Background: Radiation dose received by the gastric fundus (GF) in neoadjuvant chemoradiotherapy (NACRT) may influence the development of postoperative anastomotic leak (AL) in the management of resectable esophageal carcinoma (EC) by trimodality therapy. The present study aims to evaluate dose-volume parameters of the GF and their association with occurrence of AL in EC. Materials and Methods: A retrospective analysis was performed of 27 patients with EC who underwent NACRT followed by esophagectomy with cervical esophagogastric anastomosis between January 2015 and July 2018. The GF was retrospectively contoured; dose-volume parameters of the GF were recorded. Postoperative AL was identified from surgical records. Logistic regression analysis was used to identify risk factors associated with AL. Results: The mean age of the patients was 51 ± 10.5 years; 56% (15/27) had involvement of lower 1/3 esophagus, 10/27 (37%) midthoracic esophagus, and 2/27 (7%) upper thoracic esophagus; 40% (11/27) patients developed postoperative AL and 7/11 had distal and 4/11 had mid thoracic esophageal lesions.

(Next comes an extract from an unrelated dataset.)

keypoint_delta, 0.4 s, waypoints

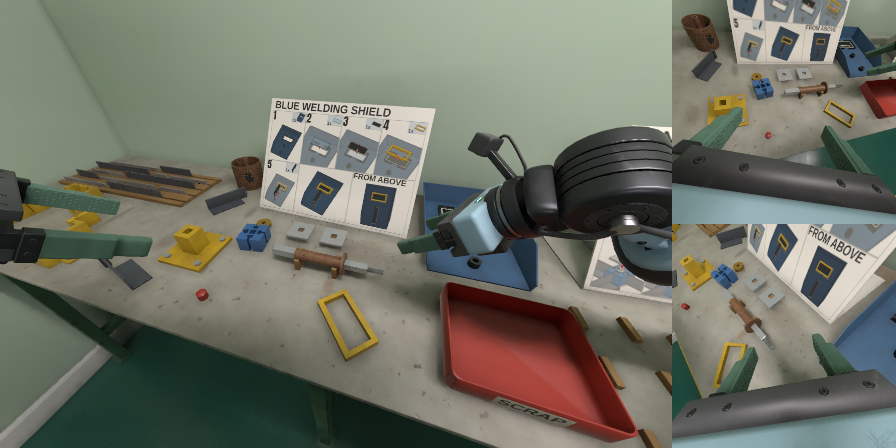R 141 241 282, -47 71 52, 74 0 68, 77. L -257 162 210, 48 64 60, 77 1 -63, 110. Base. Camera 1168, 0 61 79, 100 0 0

Four of five (80%) patients treated by 3-dimensional conformal radiotherapy versus 7/22 (32%) patients treated by volumetric modulated arc therapy developed AL (p = 0.12). Univariate logistic regression revealed no significant correlation between Dmean, Dmax, V20, V25, V30, V35, D50, and AL. 8/27 patients underwent ischemic preconditioning of gastric conduit, and 2/8 had AL; 19/27 did not undergo preconditioning, and 9/19 patients experienced AL (p = 0.4). Conclusion: There was no significant negative impact of the dose received by the GF in NACRT upon AL rates. Further studies with a larger sample size are required to clarify this issue.